Quando esse livro chegou às lojas, em 1986, o alvoroço em torno das polêmicas declarações que a cantora norte-americana dava, ao longo das mais de duzentos e sessenta páginas, foi gigantesco. O sucesso foi tamanho que, sete anos depois, Hollywood, através do diretor Brian Gibson, lançou o filme What’s Love Got to Do with It (Tina, no Brasil), outro grande sucesso.

E não foi à toa que Eu, Tina – A História da Minha Vida causou tanto estardalhaço. Escrito pela própria cantora, em parceria com Kurt Loder, o livro é um banquete de informações, polêmicas, fotos inéditas e muitas histórias chocantes.
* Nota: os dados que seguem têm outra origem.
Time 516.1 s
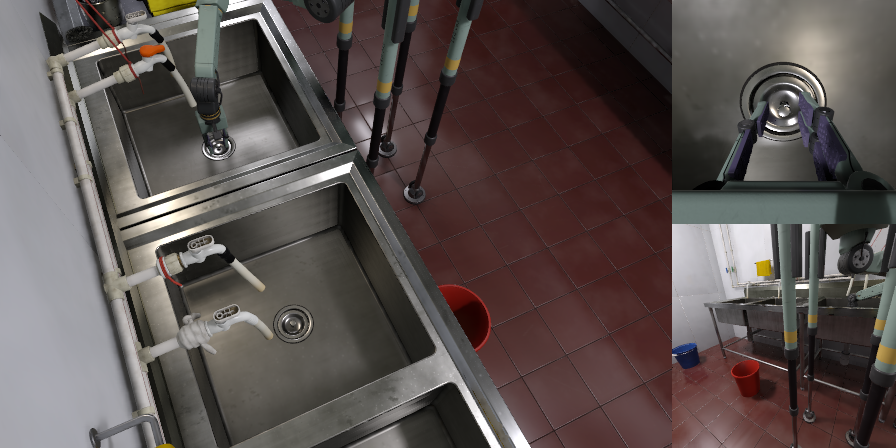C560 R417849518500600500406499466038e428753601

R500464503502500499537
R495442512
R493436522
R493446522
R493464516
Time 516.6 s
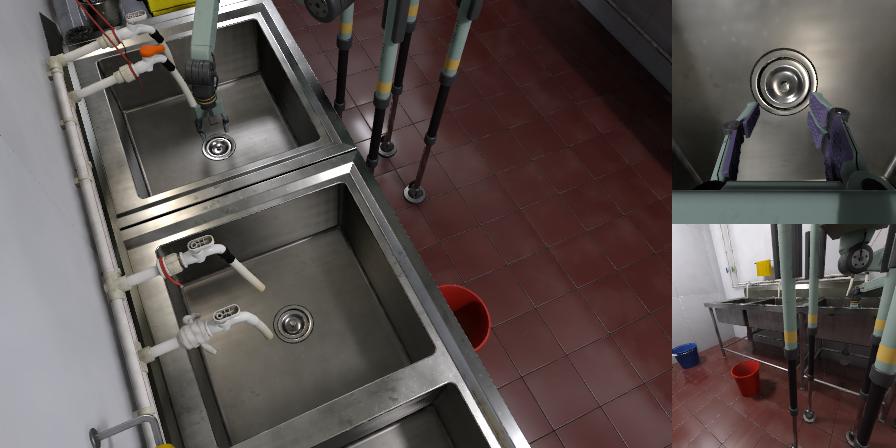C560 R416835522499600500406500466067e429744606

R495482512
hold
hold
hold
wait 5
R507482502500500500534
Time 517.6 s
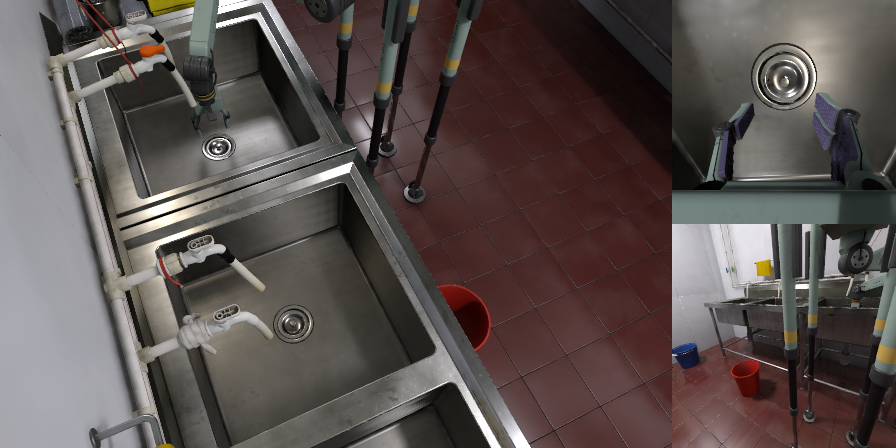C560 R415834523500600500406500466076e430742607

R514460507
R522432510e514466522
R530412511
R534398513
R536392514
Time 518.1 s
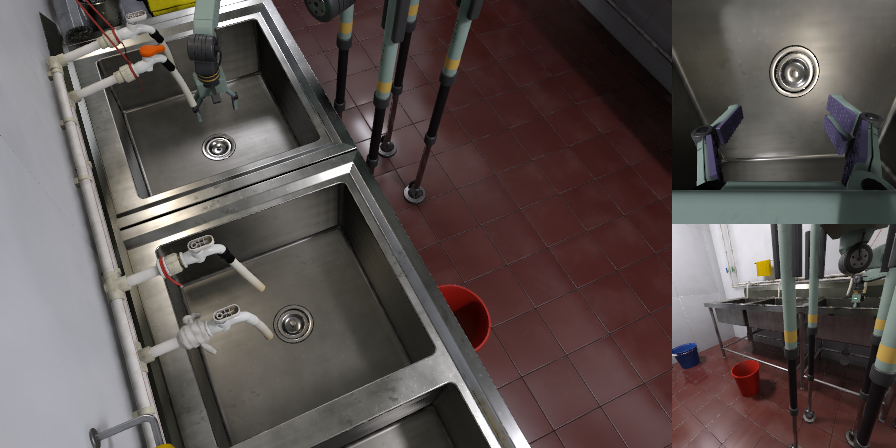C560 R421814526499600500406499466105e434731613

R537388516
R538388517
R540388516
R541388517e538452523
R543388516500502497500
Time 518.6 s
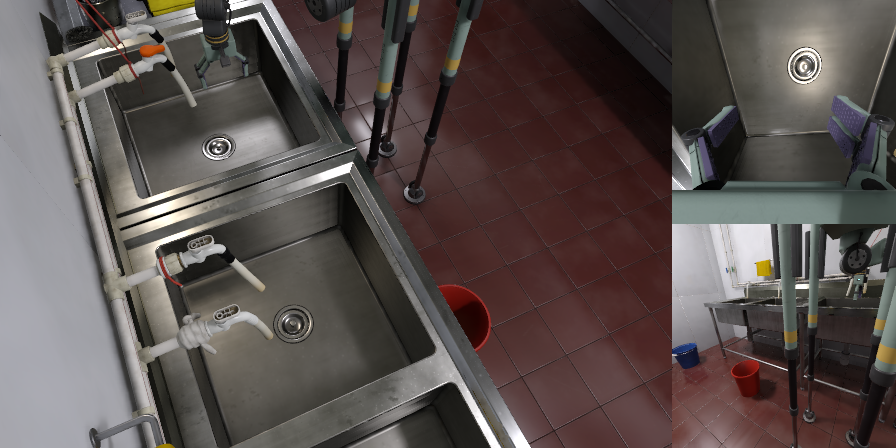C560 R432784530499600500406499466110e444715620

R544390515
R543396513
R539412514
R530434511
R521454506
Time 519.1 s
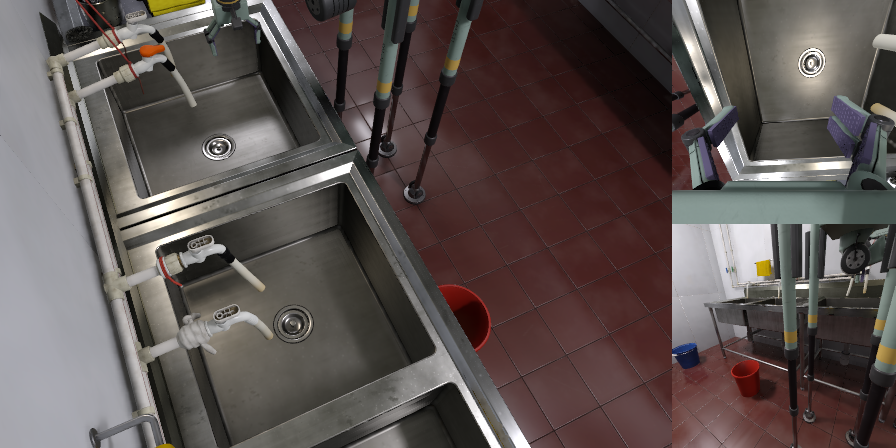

São quinze capítulos, que narram a história de Anna Mae Bullock (seu nome verdadeiro). Desde sua infância na pequena cidade de Nutbush (Tennessee) até o estrondoso sucesso do álbum Private Dancer (1984) com Tina enchendo estádios ao redor do planeta.

Trazendo entrevistas com pessoas importantes ligadas à cantora (organizadas por Loder), somos levados pela infância sofrida da menina, que viu a separação dos pais, sendo criada por diferentes parentes: ora pelo pai, ora pela mãe, ora pela avó e, a maior parte do tempo, com sua irmã mais velha, Alline. Detalhes da infância de Anna Mae – como o destaque vocal na Igreja Batista que seu pai frequentava, a promissora jogadora de basquete e o trabalho como empregada doméstica – nos levam para a adolescência de Tina em um texto gostoso de se ler, muito informativo e simples.

Na adolescência, Tina conta sobre o primeiro grande drama de sua vida (a morte de sua irmã Evellyn), bem como a mudança para St. Louis, onde ficou fascinada pela noite da cidade e acabou conhecendo o guitarrista Ike Turner. Antes do relacionamento com Ike, conta também sobre seu primeiro amor, Harry Taylor, mas não enrola muito tempo nesse período e firma os dois pés na longa e tortuosa história com Ike. E aqui o livro realmente começa.

O início da carreira de Ike Turner (considerado como o primeiro homem a gravar uma canção de rock ‘n’ roll, “Rocket 88”, ao lado dos Kings of Rhythm), seu desejo pelo sucesso e as aparições em diversos clubes de St. Louis, sendo tratado como um grande ídolo local, passam pelos olhos do leitor deixando sempre aquela vontade de lermos mais e mais. Quando Tina finalmente entra na banda de Ike, as coisas esquentam. A partir de então, a vida de Tina vai do céu ao inferno em quase todas as páginas.O nascimento do seu primeiro filho (com o músico da banda de Ike, Raymond Hill) e sua conturbadíssima relação com Ike são narradas de forma emocionante, dolorida e cheia de ressentimentos por parte da cantora, que através das linhas e páginas do livro, joga toda sua raiva contra o ex-marido, contando sobre as agressões, violência e dificuldades que sofreu como a principal artista dos anos 60, sendo comandada por um ditador. As coisas pioram depois que Ike passa a usar cocaína, afetando a dupla financeiramente e também na parte criativa do guitarrista.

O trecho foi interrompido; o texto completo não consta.